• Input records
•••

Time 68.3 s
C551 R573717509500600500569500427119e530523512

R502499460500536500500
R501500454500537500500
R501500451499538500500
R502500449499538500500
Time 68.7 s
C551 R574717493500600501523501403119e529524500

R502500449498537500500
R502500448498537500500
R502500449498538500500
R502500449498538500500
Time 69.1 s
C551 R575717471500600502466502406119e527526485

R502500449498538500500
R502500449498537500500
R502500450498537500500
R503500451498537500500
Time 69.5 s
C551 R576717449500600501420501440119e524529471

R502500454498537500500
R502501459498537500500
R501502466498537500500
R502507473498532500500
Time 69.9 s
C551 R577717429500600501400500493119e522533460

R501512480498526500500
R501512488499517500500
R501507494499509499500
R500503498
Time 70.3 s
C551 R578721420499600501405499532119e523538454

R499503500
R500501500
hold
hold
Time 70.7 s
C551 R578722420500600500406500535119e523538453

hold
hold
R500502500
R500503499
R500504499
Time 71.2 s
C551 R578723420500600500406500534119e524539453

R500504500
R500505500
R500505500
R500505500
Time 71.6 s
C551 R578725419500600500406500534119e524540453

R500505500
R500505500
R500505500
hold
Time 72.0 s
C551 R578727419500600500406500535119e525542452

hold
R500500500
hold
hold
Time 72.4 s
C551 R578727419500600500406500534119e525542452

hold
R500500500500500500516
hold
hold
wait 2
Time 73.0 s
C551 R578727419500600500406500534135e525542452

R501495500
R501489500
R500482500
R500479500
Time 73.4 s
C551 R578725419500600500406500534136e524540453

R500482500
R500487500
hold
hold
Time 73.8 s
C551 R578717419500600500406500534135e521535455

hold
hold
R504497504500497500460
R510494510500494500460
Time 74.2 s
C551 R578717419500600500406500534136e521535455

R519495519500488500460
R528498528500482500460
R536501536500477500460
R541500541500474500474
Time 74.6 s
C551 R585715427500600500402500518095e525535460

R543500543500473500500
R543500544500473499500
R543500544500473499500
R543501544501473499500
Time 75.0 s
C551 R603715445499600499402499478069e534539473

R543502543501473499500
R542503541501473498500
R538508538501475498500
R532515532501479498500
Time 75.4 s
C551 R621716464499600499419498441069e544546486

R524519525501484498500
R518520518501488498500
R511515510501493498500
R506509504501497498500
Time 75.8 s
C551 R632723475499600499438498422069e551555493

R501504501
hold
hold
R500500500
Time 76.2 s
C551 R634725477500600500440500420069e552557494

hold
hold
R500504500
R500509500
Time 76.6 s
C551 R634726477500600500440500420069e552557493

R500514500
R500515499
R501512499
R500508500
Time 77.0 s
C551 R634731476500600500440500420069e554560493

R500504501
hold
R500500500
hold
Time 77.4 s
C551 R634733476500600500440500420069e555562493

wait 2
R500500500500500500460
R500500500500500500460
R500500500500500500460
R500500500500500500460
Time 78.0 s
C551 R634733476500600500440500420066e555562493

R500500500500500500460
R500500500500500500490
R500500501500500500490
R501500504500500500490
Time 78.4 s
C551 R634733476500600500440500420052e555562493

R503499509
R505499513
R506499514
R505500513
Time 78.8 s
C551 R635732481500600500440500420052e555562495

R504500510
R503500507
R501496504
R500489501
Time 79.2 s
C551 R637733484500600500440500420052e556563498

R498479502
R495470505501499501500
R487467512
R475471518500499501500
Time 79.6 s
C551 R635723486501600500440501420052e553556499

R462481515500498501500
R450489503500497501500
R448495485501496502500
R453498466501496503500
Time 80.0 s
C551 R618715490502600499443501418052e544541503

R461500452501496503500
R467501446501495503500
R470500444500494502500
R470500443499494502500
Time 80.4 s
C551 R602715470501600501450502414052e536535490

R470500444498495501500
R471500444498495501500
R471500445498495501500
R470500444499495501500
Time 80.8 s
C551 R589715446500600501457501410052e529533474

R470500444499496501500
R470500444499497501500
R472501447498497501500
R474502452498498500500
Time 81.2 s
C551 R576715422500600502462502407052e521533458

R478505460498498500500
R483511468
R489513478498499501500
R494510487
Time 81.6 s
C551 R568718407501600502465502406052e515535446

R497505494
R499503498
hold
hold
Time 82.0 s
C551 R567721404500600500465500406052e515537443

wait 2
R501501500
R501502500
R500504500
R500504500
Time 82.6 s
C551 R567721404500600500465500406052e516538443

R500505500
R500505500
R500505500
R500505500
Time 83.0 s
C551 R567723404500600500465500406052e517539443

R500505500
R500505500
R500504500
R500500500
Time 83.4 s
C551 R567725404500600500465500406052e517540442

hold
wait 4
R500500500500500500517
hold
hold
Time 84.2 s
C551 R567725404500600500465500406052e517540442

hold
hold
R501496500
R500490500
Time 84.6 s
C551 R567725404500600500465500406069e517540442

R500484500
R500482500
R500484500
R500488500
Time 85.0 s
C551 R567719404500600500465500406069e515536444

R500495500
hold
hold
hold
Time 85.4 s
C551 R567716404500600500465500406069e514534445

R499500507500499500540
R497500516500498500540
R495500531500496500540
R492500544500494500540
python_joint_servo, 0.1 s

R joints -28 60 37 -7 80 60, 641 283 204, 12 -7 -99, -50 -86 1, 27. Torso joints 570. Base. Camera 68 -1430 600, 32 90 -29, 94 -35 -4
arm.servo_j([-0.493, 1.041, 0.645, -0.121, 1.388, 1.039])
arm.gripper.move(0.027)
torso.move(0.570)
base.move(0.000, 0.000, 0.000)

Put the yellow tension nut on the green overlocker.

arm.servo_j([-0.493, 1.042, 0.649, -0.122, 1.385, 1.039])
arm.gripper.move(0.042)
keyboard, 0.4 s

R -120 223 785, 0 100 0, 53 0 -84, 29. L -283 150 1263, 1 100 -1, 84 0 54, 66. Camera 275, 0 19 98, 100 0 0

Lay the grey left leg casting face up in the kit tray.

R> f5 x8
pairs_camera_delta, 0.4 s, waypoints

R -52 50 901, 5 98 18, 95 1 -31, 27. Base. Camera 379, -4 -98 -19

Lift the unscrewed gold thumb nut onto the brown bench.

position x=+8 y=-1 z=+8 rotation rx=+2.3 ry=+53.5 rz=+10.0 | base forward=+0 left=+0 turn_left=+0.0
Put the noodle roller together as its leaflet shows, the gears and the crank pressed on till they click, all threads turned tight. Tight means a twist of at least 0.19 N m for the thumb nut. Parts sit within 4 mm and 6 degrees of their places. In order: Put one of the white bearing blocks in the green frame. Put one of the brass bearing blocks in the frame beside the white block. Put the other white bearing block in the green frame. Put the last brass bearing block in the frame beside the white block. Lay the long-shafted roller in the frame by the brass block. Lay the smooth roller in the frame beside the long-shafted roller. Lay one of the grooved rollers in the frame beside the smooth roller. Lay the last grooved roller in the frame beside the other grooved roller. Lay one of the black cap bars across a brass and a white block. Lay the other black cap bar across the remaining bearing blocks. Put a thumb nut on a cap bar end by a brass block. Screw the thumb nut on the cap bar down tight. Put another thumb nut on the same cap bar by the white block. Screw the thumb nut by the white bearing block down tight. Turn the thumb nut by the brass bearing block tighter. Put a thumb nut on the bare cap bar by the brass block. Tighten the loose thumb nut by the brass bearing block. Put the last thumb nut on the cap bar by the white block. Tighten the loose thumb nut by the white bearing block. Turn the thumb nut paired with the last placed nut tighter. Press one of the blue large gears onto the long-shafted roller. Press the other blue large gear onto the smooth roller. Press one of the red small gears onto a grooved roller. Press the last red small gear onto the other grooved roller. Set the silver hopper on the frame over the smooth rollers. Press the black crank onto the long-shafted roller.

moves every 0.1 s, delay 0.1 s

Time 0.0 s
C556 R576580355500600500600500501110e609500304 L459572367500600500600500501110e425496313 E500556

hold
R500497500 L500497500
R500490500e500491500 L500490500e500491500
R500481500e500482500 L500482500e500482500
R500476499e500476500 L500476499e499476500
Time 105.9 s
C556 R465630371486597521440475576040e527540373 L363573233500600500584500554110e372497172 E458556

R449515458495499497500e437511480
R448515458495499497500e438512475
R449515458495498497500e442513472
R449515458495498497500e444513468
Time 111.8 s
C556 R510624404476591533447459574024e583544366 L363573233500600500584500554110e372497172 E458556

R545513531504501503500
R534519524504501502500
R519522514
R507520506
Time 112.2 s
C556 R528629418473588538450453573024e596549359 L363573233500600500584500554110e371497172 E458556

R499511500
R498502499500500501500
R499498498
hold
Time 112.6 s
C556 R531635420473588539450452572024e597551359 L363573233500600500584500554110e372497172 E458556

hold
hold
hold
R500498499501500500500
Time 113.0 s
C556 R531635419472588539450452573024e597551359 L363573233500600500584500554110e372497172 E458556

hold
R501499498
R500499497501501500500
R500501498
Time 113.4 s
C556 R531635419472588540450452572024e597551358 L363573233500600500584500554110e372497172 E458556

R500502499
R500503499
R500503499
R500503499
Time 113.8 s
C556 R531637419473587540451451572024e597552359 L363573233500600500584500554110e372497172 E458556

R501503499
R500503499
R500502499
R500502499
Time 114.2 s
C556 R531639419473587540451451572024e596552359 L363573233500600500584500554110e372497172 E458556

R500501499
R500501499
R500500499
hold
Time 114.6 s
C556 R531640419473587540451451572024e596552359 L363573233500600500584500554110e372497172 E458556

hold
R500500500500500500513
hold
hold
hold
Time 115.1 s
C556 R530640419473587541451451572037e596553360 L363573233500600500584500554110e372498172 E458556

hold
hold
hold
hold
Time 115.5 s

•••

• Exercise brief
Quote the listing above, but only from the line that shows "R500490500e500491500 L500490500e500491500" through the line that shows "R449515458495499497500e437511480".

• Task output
R500490500e500491500 L500490500e500491500
R500481500e500482500 L500482500e500482500
R500476499e500476500 L500476499e499476500
Time 105.9 s
C556 R465630371486597521440475576040e527540373 L363573233500600500584500554110e372497172 E458556

R449515458495499497500e437511480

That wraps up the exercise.